Health Care BS Spouts BS
It’s really kind of sad/scary/amusing that a guy that runs a blog called “Health Care BS” and claims to have spent 20 years in health care finance doesn’t know the difference between a single-payer system and a national health service.
Boy David Catron, that’s pretty embarrassing:
For years, advocates of socialized medicine have been extolling the virtues of the VA hospital system. Ignoring the collective cri du coeur (No! Don’t do it!) from veterans who have actually been subjected to its tender mercies, the single-payer evangelists have doggedly insisted that the Veterans Administration constitutes a good model for a “universal” civilian system.
(Nice one-two with the “socialized medicine” buzzword there.) If Mr. Catron knew what single-payer is (and honestly, I think he does, but couldn’t pass up an opportunity), he would realize that single-payer advocates advocate for a private health care system, publicly funded. No single-payer advocate I know of is advocating for a “universal civilian system,” like the VA, where government owned facilities and government-employed docs and nurses provide the health care.
I’ll say it until I’m blue in the face: NHS isn’t NHI.
The emptiness of your position is demonstrated by your deployment of ad hominem cheap shots in lieu of any intelligent response to my basic point. In reality, “single-payer” and “universal” health care are nothing more than euphemisms for “socialized medicine.” From the perspective of the patients who would receive “care” in such a system, these distinctions would be utterly meaningless.
I find it amusing that advocates of government-controlled health care are so touchy about the term “socialized medicine.” It reminds me of the used car dealers who use euphemisms like “pre-owned.” Now, why do they do that? Hmm … could it be that they’re trying to pull one over on a gullible public? Sounds like BS to me.
They’re far from useless, and if you’ve done any reading in the health policy sphere, you’d realize that they’re completely distinct entities and have very different implications.
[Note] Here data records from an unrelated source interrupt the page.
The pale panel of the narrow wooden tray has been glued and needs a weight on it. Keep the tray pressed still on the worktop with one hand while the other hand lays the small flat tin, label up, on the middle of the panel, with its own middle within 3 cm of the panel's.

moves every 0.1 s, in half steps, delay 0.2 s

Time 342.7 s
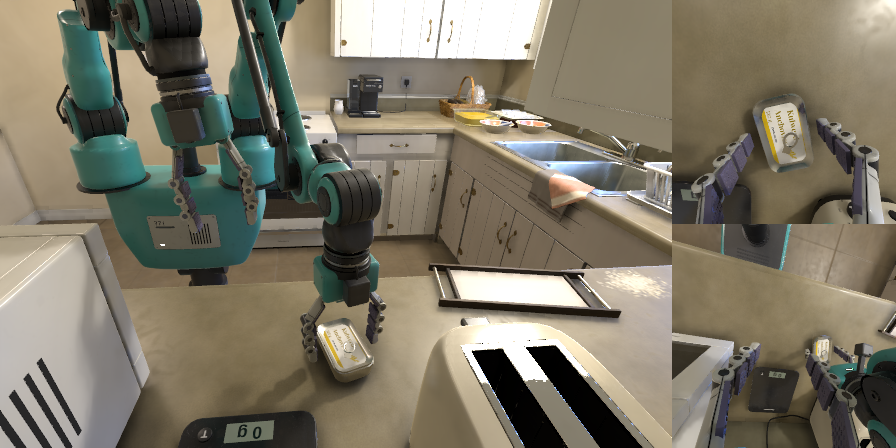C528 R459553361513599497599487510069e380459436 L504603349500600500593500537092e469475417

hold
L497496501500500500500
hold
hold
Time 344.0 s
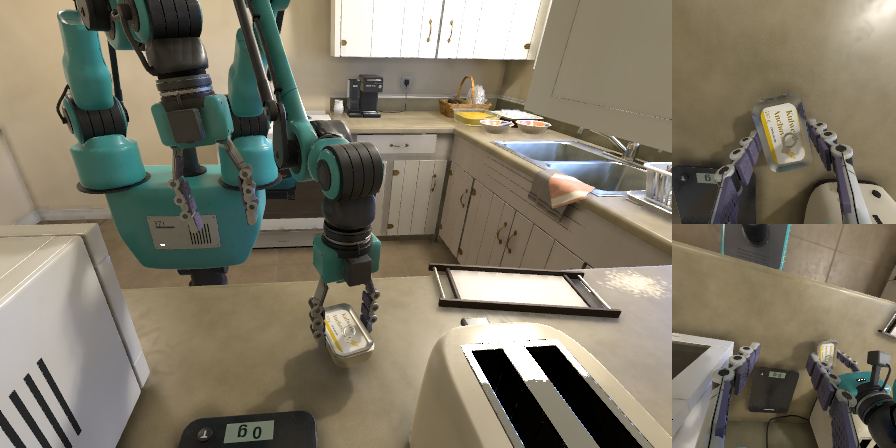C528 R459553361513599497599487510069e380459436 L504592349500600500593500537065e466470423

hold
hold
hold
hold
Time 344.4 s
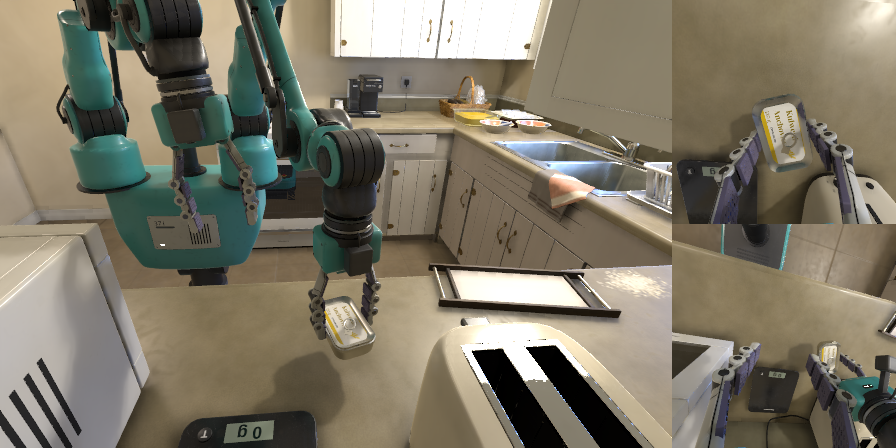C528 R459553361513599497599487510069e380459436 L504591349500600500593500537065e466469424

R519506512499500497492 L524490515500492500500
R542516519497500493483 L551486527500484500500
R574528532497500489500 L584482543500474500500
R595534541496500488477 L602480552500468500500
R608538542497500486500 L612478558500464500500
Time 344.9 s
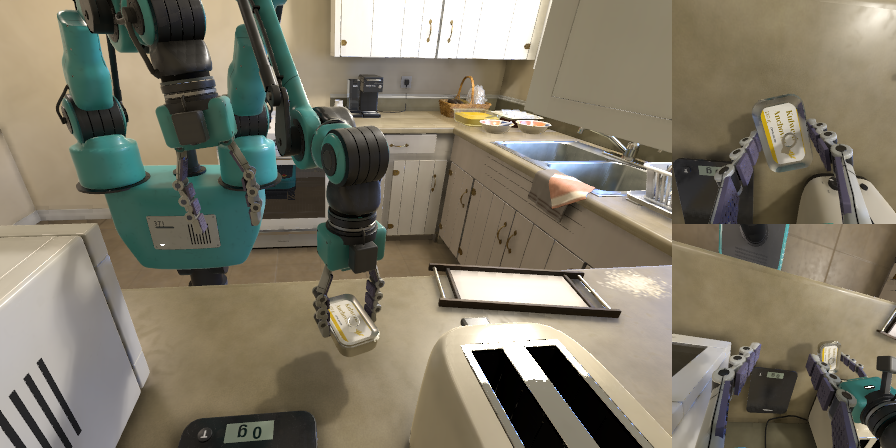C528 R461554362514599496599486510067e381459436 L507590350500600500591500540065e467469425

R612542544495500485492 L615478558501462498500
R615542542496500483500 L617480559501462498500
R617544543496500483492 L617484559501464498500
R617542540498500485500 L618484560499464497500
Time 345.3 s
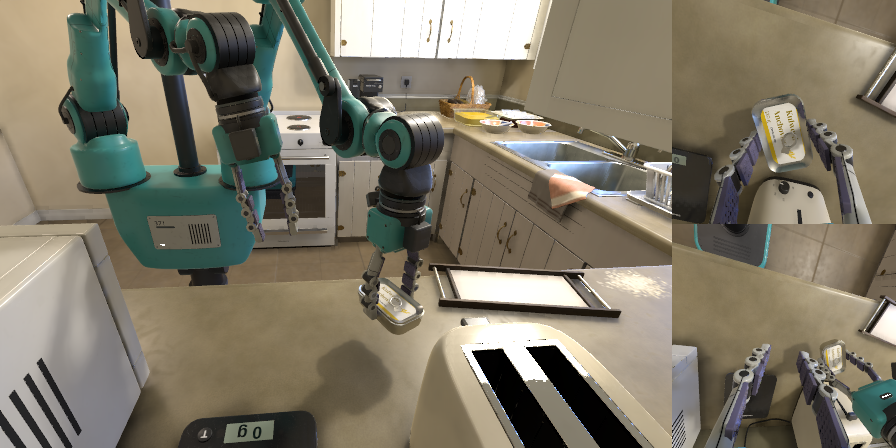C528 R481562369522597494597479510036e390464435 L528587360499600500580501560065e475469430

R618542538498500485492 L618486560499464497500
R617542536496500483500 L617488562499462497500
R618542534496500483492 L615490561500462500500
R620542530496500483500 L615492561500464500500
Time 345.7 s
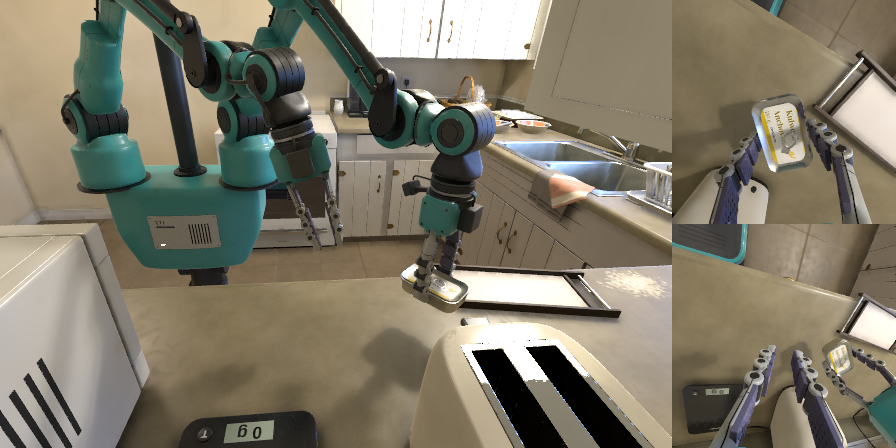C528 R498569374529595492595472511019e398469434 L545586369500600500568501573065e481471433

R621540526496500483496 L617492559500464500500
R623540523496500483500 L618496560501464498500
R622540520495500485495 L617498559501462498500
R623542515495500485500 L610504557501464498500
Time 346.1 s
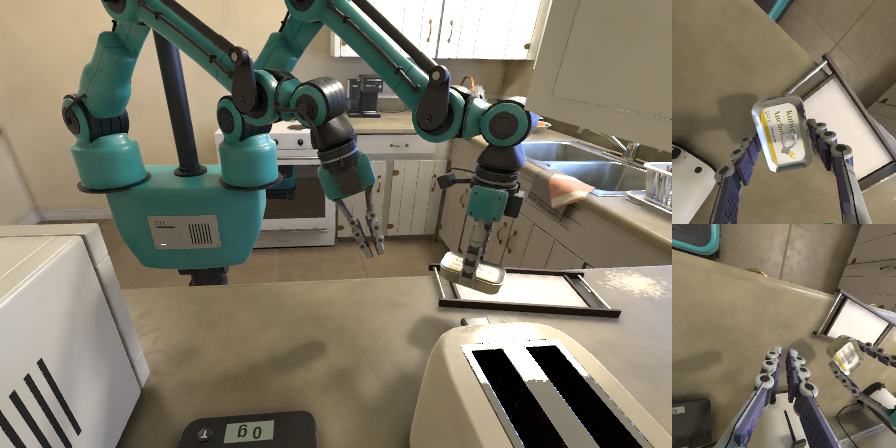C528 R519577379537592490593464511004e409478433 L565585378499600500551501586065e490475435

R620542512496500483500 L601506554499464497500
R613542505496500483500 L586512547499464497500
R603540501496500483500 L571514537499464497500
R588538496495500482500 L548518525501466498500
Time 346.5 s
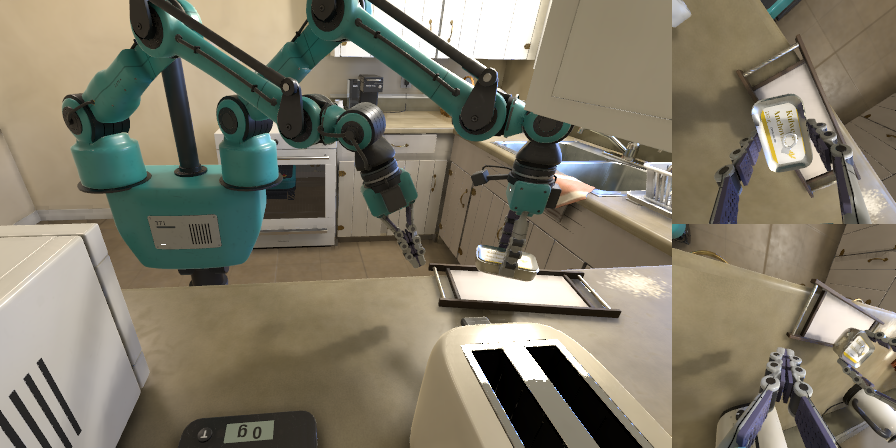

Socialized medicine is just a scare buzzword from the 1980s; you’ll notice we don’t talk about “socialized firefighters,” “socialized roads,” or “socialized medical research,” but they’re all “government-controlled,” too.
“Government-controlled” sounds more frightening to me than “socialized.”
To ask an honest question though, if I receive all my reimbursement from the government through public funds, how am I not a government physician working at a government hospital?
OK, so I went back and read your blog on NHS v. NHI, and the only difference I see is salaried government docs who get all their funds from the government versus “private” docs who get all their funds from the government. Is salary the only difference?
In NHS, the government owns and runs and operates all the hospitals and clinics and equipment, and employs all the staff.
In NHI, the government pays for these things, but doesn’t own them, they’re still owned and controlled by the private sector.
How is the sole entity who pays me all that I earn, not my employer? (Except that in the private sector, it couldn’t turn right around and tax my earnings right back to itself)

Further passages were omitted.